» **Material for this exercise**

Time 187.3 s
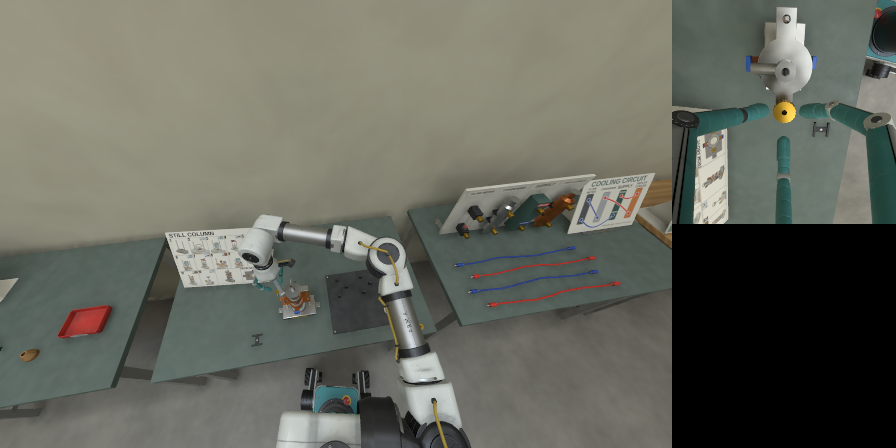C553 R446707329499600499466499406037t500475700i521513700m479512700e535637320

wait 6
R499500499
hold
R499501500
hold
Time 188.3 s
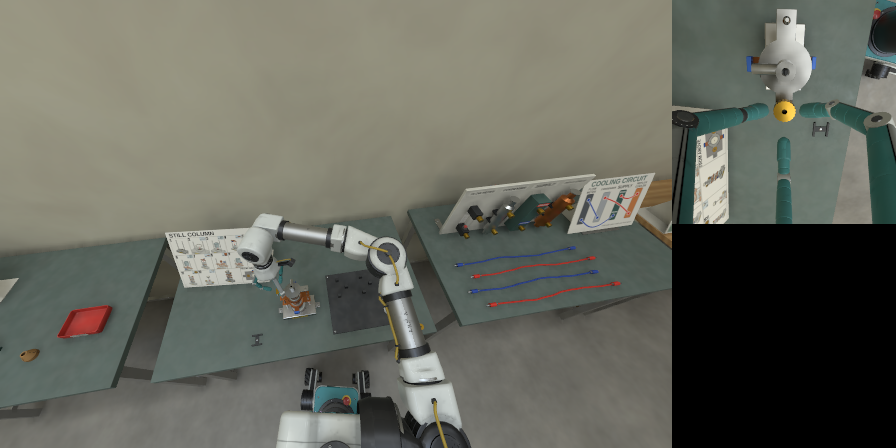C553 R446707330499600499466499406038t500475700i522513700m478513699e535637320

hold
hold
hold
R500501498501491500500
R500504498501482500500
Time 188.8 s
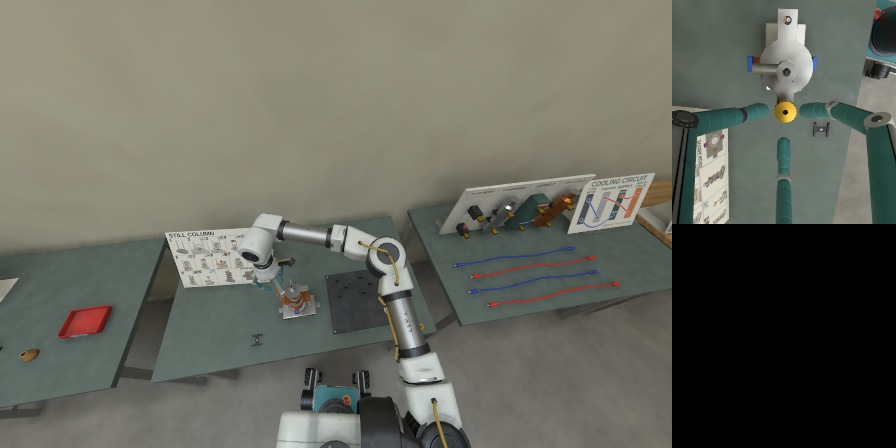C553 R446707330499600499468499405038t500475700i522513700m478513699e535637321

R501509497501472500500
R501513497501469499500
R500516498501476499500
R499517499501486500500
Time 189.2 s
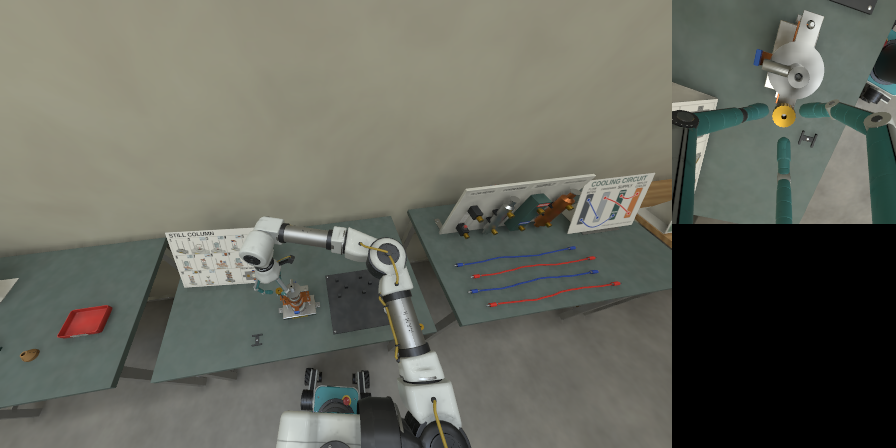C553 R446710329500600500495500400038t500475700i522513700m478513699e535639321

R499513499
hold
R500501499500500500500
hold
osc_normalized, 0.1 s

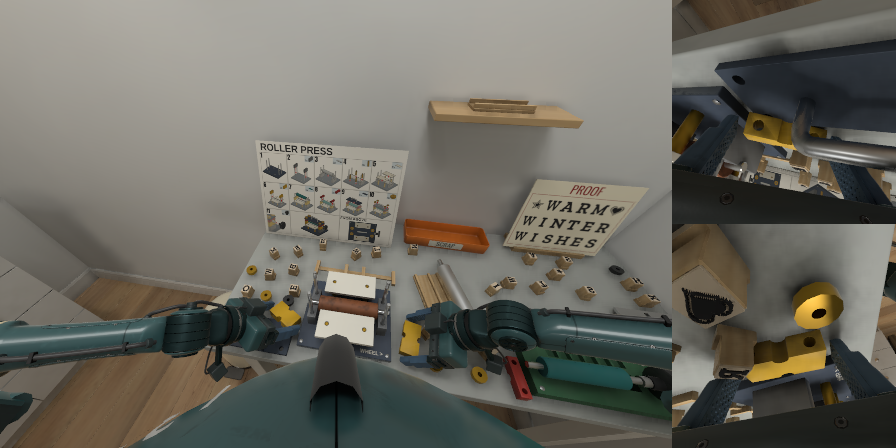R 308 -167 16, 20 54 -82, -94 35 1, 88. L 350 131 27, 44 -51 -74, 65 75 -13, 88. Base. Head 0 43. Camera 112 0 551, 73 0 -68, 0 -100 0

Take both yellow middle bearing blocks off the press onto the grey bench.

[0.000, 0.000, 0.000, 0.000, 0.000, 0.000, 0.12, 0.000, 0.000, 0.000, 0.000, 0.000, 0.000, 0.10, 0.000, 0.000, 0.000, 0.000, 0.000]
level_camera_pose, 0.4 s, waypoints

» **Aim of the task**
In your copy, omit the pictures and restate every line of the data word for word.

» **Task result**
Time 187.3 s
C553 R446707329499600499466499406037t500475700i521513700m479512700e535637320

wait 6
R499500499
hold
R499501500
hold
Time 188.3 s
C553 R446707330499600499466499406038t500475700i522513700m478513699e535637320

hold
hold
hold
R500501498501491500500
R500504498501482500500
Time 188.8 s
C553 R446707330499600499468499405038t500475700i522513700m478513699e535637321

R501509497501472500500
R501513497501469499500
R500516498501476499500
R499517499501486500500
Time 189.2 s
C553 R446710329500600500495500400038t500475700i522513700m478513699e535639321

R499513499
hold
R500501499500500500500
hold
osc_normalized, 0.1 s

R 308 -167 16, 20 54 -82, -94 35 1, 88. L 350 131 27, 44 -51 -74, 65 75 -13, 88. Base. Head 0 43. Camera 112 0 551, 73 0 -68, 0 -100 0

Take both yellow middle bearing blocks off the press onto the grey bench.

[0.000, 0.000, 0.000, 0.000, 0.000, 0.000, 0.12, 0.000, 0.000, 0.000, 0.000, 0.000, 0.000, 0.10, 0.000, 0.000, 0.000, 0.000, 0.000]
level_camera_pose, 0.4 s, waypoints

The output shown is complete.